We see similar efforts with the Pentagon’s new AI Rapid Capabilities Cell (AI RCC), launched by CDAO and the Defense Innovation Unit (DIU)in late 2024. Its charter is to pilot next-generation AI (like advanced generative AI models) in key use cases and do so in a way that “incorporates the standards, policy, and requirements from the beginning”. Importantly, the AI RCC is resourced not just to buy tools, but to invest in foundational AI infrastructure and tools that support those pilots. In other words, even the rapid pilots will spend significant effort on the enabling layers (data, cloud, security, policy) alongside the flashy new AI application.

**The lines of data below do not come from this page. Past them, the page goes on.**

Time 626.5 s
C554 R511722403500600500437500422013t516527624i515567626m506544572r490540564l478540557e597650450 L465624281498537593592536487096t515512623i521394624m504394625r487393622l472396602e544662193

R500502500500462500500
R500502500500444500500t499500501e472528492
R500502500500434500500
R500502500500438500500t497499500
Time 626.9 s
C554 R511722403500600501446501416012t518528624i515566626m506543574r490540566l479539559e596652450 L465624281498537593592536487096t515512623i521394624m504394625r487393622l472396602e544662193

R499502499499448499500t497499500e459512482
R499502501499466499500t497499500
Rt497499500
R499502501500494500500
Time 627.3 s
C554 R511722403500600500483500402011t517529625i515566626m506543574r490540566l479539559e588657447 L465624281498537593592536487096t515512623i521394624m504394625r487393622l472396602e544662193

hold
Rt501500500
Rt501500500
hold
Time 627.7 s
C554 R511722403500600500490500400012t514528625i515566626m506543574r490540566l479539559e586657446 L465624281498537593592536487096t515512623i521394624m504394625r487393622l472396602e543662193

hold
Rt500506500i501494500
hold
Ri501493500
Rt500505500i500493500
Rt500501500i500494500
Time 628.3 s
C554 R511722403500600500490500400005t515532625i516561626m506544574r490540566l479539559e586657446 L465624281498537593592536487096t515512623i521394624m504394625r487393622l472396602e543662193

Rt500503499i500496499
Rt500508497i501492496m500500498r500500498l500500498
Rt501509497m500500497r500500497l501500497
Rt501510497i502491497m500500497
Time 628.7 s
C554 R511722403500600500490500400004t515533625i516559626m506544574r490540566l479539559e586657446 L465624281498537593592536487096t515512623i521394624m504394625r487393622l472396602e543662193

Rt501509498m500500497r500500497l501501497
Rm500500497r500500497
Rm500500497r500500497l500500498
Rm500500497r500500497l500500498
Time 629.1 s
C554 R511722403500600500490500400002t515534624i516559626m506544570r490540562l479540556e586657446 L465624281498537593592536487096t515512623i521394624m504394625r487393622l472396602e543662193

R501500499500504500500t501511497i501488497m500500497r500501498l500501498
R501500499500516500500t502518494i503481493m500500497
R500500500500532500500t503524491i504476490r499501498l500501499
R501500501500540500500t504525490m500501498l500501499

This is exactly the kind of deliberate sequencing we’ve been talking about, and it’s being validated in real-world National Security innovation efforts. The CDAO’s approach is to “meet DoW users where they are in their digital journeys” and help them progress from prototypes to scaled solutions by providing that enterprise platform and expertise.

The Way Forward: Deliberate Roadmapping and System Design

All these lessons point to one overarching mandate: be deliberate about sequencing technology adoption. Build the foundation first, align it with operational needs, and only then bring in the high-end capabilities. By following this progression, we can dramatically increase the speed of adoption and ensure that new systems are reliable and explainable. It’s not a call to slow down innovation;and it’s a call to pave the road so innovation can sprint. As a Department, this means creating clear roadmaps that lay out the steps (data, infrastructure, basic analytics, advanced AI, etc.) and synchronizing requirements and budgets to that sequence. It also means educating both our acquisition workforce and our operational leaders on why the early, less glamorous work (like data governance or cloud refactoring) is essential to warfighting outcomes. When a spend plan comes in asking for an AI widget with no funding for data architecture or training, that should raise red flags.

There are encouraging signs: the 2025 National Security Strategy explicitly ties emerging tech adoption to upgrading digital infrastructure and urges responsible AI deployment that is thoroughly tested and trusted. In the same vein, the National Security Strategy and America’s AI Action Plan are prioritizing “digital backbone” investments, from cloud computing to forward-deployed data networks, as key enablers of AI and autonomy. These high-level strategies are essentially telling program managers and the ;industry: focus on the fundamentals first. If we heed that advice, the payoff will be huge. We’ll field new capabilities faster, because we won’t be constantly reworking basics or trying to force incompatible tech to work together. And importantly, our AI and autonomous systems will be more resilient and explainable. They’ll fail less often, and when they do fail, we’ll understand why (thanks to built-in test harnesses and transparent data flows).

Conclusion

The future of U.S. National Security technology lies in smart sequencing and integration. We must resist the temptation of quick wins that skip steps. Instead, we should double down on deliberate roadmapping and system design. Build the data foundations, modernize the compute and cloud infrastructure, and foster a culture of continuous testing and learning. With this approach, when advanced AI and autonomous systems do arrive on the battlefield, they will plug into a robust ecosystem ready to amplify their impact. The call to action for National Security tech professionals, engineers, acquisition officials, and national security leaders alikethe is to champion this disciplined approach. Insist on the roadmap that goes from foundation to frontier. Ask the tough questions early: “Is our data ready? Do we have the cloud and compute in place? How will we test and maintain this at scale?” By sequencing our tech integration deliberately, we can accelerate adoption and ensure our systems remain resilient, secure, and effective when it matters most. In short, first build the foundation, and the rest will follow.